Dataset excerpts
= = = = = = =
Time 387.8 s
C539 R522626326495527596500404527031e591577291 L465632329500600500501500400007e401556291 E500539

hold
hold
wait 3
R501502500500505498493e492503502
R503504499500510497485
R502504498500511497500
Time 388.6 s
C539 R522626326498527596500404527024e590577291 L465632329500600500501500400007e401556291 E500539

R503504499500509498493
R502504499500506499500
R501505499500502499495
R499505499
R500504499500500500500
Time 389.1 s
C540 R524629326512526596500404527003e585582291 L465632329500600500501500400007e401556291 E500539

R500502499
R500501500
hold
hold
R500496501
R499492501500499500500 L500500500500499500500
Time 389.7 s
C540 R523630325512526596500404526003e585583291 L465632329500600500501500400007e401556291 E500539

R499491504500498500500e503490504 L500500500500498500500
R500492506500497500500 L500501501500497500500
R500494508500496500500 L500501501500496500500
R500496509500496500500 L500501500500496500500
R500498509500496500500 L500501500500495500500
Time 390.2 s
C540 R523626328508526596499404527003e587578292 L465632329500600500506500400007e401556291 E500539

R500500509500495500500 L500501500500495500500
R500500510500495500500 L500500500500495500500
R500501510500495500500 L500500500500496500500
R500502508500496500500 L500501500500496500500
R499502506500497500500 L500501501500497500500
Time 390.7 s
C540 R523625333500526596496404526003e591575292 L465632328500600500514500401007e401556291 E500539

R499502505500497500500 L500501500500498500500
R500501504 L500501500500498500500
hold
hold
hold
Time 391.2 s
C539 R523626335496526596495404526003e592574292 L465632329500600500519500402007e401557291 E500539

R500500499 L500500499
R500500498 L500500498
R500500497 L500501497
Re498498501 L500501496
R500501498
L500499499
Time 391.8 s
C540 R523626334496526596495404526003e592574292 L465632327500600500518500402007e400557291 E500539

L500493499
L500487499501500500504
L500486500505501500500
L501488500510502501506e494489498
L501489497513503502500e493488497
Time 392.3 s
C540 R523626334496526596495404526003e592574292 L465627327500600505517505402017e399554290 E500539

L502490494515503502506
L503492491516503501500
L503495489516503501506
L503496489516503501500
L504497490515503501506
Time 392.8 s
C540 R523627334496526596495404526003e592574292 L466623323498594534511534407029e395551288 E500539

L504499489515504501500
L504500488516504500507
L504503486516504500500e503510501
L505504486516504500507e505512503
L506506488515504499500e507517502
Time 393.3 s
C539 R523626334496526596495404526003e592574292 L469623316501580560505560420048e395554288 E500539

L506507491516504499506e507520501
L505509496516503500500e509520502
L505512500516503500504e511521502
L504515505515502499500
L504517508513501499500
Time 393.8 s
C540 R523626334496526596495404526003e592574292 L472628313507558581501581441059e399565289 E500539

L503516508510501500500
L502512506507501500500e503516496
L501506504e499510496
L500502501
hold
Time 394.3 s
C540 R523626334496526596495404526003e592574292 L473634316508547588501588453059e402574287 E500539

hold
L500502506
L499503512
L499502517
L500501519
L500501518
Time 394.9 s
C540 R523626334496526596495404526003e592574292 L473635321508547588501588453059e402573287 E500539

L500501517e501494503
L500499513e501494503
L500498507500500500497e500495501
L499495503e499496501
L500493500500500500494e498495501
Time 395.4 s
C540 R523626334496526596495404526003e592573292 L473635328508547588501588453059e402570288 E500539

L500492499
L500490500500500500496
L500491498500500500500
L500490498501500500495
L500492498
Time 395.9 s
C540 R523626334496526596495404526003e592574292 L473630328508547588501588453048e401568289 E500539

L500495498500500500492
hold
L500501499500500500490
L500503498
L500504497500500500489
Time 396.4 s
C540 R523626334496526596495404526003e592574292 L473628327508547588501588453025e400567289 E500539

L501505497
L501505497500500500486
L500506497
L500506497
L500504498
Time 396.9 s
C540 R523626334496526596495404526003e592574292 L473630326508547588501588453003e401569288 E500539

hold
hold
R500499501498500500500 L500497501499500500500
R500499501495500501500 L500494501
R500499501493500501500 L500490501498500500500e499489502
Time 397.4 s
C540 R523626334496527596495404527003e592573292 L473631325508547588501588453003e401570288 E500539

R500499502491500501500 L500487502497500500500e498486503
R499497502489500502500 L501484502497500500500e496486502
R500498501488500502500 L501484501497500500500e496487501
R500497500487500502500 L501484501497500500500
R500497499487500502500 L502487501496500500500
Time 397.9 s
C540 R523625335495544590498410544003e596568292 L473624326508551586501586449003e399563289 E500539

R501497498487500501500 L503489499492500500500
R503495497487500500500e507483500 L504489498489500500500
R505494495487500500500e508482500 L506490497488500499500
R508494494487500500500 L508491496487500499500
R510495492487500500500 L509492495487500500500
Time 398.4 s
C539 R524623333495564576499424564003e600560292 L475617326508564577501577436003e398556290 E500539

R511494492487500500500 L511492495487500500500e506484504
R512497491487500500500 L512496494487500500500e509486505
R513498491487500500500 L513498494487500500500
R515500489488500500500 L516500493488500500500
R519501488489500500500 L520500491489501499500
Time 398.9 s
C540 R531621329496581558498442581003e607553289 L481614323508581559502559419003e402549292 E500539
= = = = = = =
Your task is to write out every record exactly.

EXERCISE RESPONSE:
Time 387.8 s
C539 R522626326495527596500404527031e591577291 L465632329500600500501500400007e401556291 E500539

hold
hold
wait 3
R501502500500505498493e492503502
R503504499500510497485
R502504498500511497500
Time 388.6 s
C539 R522626326498527596500404527024e590577291 L465632329500600500501500400007e401556291 E500539

R503504499500509498493
R502504499500506499500
R501505499500502499495
R499505499
R500504499500500500500
Time 389.1 s
C540 R524629326512526596500404527003e585582291 L465632329500600500501500400007e401556291 E500539

R500502499
R500501500
hold
hold
R500496501
R499492501500499500500 L500500500500499500500
Time 389.7 s
C540 R523630325512526596500404526003e585583291 L465632329500600500501500400007e401556291 E500539

R499491504500498500500e503490504 L500500500500498500500
R500492506500497500500 L500501501500497500500
R500494508500496500500 L500501501500496500500
R500496509500496500500 L500501500500496500500
R500498509500496500500 L500501500500495500500
Time 390.2 s
C540 R523626328508526596499404527003e587578292 L465632329500600500506500400007e401556291 E500539

R500500509500495500500 L500501500500495500500
R500500510500495500500 L500500500500495500500
R500501510500495500500 L500500500500496500500
R500502508500496500500 L500501500500496500500
R499502506500497500500 L500501501500497500500
Time 390.7 s
C540 R523625333500526596496404526003e591575292 L465632328500600500514500401007e401556291 E500539

R499502505500497500500 L500501500500498500500
R500501504 L500501500500498500500
hold
hold
hold
Time 391.2 s
C539 R523626335496526596495404526003e592574292 L465632329500600500519500402007e401557291 E500539

R500500499 L500500499
R500500498 L500500498
R500500497 L500501497
Re498498501 L500501496
R500501498
L500499499
Time 391.8 s
C540 R523626334496526596495404526003e592574292 L465632327500600500518500402007e400557291 E500539

L500493499
L500487499501500500504
L500486500505501500500
L501488500510502501506e494489498
L501489497513503502500e493488497
Time 392.3 s
C540 R523626334496526596495404526003e592574292 L465627327500600505517505402017e399554290 E500539

L502490494515503502506
L503492491516503501500
L503495489516503501506
L503496489516503501500
L504497490515503501506
Time 392.8 s
C540 R523627334496526596495404526003e592574292 L466623323498594534511534407029e395551288 E500539

L504499489515504501500
L504500488516504500507
L504503486516504500500e503510501
L505504486516504500507e505512503
L506506488515504499500e507517502
Time 393.3 s
C539 R523626334496526596495404526003e592574292 L469623316501580560505560420048e395554288 E500539

L506507491516504499506e507520501
L505509496516503500500e509520502
L505512500516503500504e511521502
L504515505515502499500
L504517508513501499500
Time 393.8 s
C540 R523626334496526596495404526003e592574292 L472628313507558581501581441059e399565289 E500539

L503516508510501500500
L502512506507501500500e503516496
L501506504e499510496
L500502501
hold
Time 394.3 s
C540 R523626334496526596495404526003e592574292 L473634316508547588501588453059e402574287 E500539

hold
L500502506
L499503512
L499502517
L500501519
L500501518
Time 394.9 s
C540 R523626334496526596495404526003e592574292 L473635321508547588501588453059e402573287 E500539

L500501517e501494503
L500499513e501494503
L500498507500500500497e500495501
L499495503e499496501
L500493500500500500494e498495501
Time 395.4 s
C540 R523626334496526596495404526003e592573292 L473635328508547588501588453059e402570288 E500539

L500492499
L500490500500500500496
L500491498500500500500
L500490498501500500495
L500492498
Time 395.9 s
C540 R523626334496526596495404526003e592574292 L473630328508547588501588453048e401568289 E500539

L500495498500500500492
hold
L500501499500500500490
L500503498
L500504497500500500489
Time 396.4 s
C540 R523626334496526596495404526003e592574292 L473628327508547588501588453025e400567289 E500539

L501505497
L501505497500500500486
L500506497
L500506497
L500504498
Time 396.9 s
C540 R523626334496526596495404526003e592574292 L473630326508547588501588453003e401569288 E500539

hold
hold
R500499501498500500500 L500497501499500500500
R500499501495500501500 L500494501
R500499501493500501500 L500490501498500500500e499489502
Time 397.4 s
C540 R523626334496527596495404527003e592573292 L473631325508547588501588453003e401570288 E500539

R500499502491500501500 L500487502497500500500e498486503
R499497502489500502500 L501484502497500500500e496486502
R500498501488500502500 L501484501497500500500e496487501
R500497500487500502500 L501484501497500500500
R500497499487500502500 L502487501496500500500
Time 397.9 s
C540 R523625335495544590498410544003e596568292 L473624326508551586501586449003e399563289 E500539

R501497498487500501500 L503489499492500500500
R503495497487500500500e507483500 L504489498489500500500
R505494495487500500500e508482500 L506490497488500499500
R508494494487500500500 L508491496487500499500
R510495492487500500500 L509492495487500500500
Time 398.4 s
C539 R524623333495564576499424564003e600560292 L475617326508564577501577436003e398556290 E500539

R511494492487500500500 L511492495487500500500e506484504
R512497491487500500500 L512496494487500500500e509486505
R513498491487500500500 L513498494487500500500
R515500489488500500500 L516500493488500500500
R519501488489500500500 L520500491489501499500
Time 398.9 s
C540 R531621329496581558498442581003e607553289 L481614323508581559502559419003e402549292 E500539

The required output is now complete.